Blade Runner, Future, Sci-Fi, speculative

by Grace Crawford

All Blade Runner images courtesy of The Ladd Company and Warner Bros.

All Blade Runner images courtesy of The Ladd Company and Warner Bros.

In my second year of university, I took a short fiction class. My teacher was an incredible woman who got passionate about our readings, which came from a little paperback called Darwin’s Bastards that for some reason I was embarrassed to read on the bus. This lady was one of the best teachers I’ve ever had the privilege of knowing, and she taught me one important thing that I’ve carried with me into everything I write: the idea of aboutness.

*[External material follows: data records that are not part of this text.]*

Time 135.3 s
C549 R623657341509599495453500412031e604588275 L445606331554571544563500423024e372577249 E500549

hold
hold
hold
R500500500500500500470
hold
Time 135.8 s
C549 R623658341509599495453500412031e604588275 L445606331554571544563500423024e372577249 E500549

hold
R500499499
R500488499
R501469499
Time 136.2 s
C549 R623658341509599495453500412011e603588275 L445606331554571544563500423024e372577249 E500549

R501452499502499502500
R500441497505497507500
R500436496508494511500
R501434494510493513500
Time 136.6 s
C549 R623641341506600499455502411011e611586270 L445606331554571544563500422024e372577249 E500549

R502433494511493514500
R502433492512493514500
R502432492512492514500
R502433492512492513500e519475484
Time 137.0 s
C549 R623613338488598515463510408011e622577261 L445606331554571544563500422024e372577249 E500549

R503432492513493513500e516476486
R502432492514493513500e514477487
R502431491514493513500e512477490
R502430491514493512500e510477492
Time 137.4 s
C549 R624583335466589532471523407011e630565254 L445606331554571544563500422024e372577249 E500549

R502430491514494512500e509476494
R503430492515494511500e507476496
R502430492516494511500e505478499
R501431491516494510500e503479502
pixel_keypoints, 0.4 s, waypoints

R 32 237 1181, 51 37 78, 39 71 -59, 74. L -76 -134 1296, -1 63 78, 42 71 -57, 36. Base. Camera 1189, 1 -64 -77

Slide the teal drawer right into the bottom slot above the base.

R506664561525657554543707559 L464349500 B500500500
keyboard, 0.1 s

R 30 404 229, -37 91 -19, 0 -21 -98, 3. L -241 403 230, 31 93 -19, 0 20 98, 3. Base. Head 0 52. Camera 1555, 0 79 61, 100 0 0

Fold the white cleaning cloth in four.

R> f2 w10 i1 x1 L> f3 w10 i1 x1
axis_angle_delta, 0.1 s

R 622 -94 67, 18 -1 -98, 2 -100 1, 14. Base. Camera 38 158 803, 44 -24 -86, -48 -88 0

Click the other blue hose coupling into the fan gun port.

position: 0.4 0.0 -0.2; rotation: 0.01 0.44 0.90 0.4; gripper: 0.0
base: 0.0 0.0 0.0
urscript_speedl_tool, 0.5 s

After our first reading, she sat down on her desk and asked us, “What was this story’s aboutness?” Someone began by recapping the plot, but she said, “No, I didn’t ask what the story was about. I want to know what its aboutness was.” Of course none of us had any idea what she meant, so she went on to explain.

When you look at a story, you can look at the plot, think literally, and say, “This story was about a police officer chasing robots.” You can also look at theme, which is a general idea that encompasses the work, whether that’s something like justice or the responsibility of a creator or the meaning of emotions. But if you want to know the aboutness of a story, you have to look deeper. You have to analyze the characters and what makes them tick, and you have to look at the world and why it is the way it is, and you have to pick and poke and delve deep until you find the heart of the story and understand what it’s truly about.

Blade Runner is a story that makes you think about aboutness, and there’s a very good reason for that: it’s impossible to follow the plot, so you have to wax philosophical if you want to stay awake. Keep reading and hear me out.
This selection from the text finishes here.